Canalys attributes differences between iPad and non-iPad users to screen size, user experience, and app inventory. While the full-sized iPad has a 10″ display, a large proportion of other pads, including Apple’s own iPad mini, have 7-inch – 8-inch screens, and Canalys had observed that there is evidence from video service providers that the proportion of time consumers spend watching video on different devices is directly proportional to screen size.

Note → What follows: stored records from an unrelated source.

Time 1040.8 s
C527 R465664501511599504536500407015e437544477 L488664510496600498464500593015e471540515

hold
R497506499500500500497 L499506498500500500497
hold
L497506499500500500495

“Tablets have dramatically changed the device landscape for PCs, not so much by ‘cannibalizing’ PC sales, but by causing PC users to shift consumption to tablets rather than replacing older PCs,” Mikako Kitagawa, principal analyst at Gartner, commented back in March. “Whereas as once we imagined a world in which individual users would have both a PC and a tablet as personal devices, we increasingly suspect that most individuals will shift consumption activity to a personal tablet, and perform creative and administrative tasks on a shared PC. There will be some individuals who retain both, but we believe they will be exception and not the norm. Therefore, we hypothesize that buyers will not replace secondary PCs in the household, instead allowing them to age out and shifting consumption to a tablet.”
“This transformation was triggered by the availability of compelling low-cost tablets in 2012, and will continue until the installed base of PCs declines to accommodate tablets as the primary consumption device,” Ms. Kitagawa continued. “On the positive side for vendors, the disenfranchised PCs are those with lighter configurations, which mean that we should see an increase in PC average selling prices (ASPs) as users replace machines used for richer applications, rather than for consumption…. Our early research indicates that there was good growth in professional PC sales.”
While it’s impossible to predict how this will all eventually shake out — and it will always be a moving target anyway as innovation continues, what seems clear is that Frank X. Shaw is right about the PC or Post PC or whatever we choose to call it enjoying a bright future. It’s going to be typically more portable. It’s going to be more Cloud-oriented. But it’s going to continue revolutionizing the way we work and learn and communicate and conduct our business.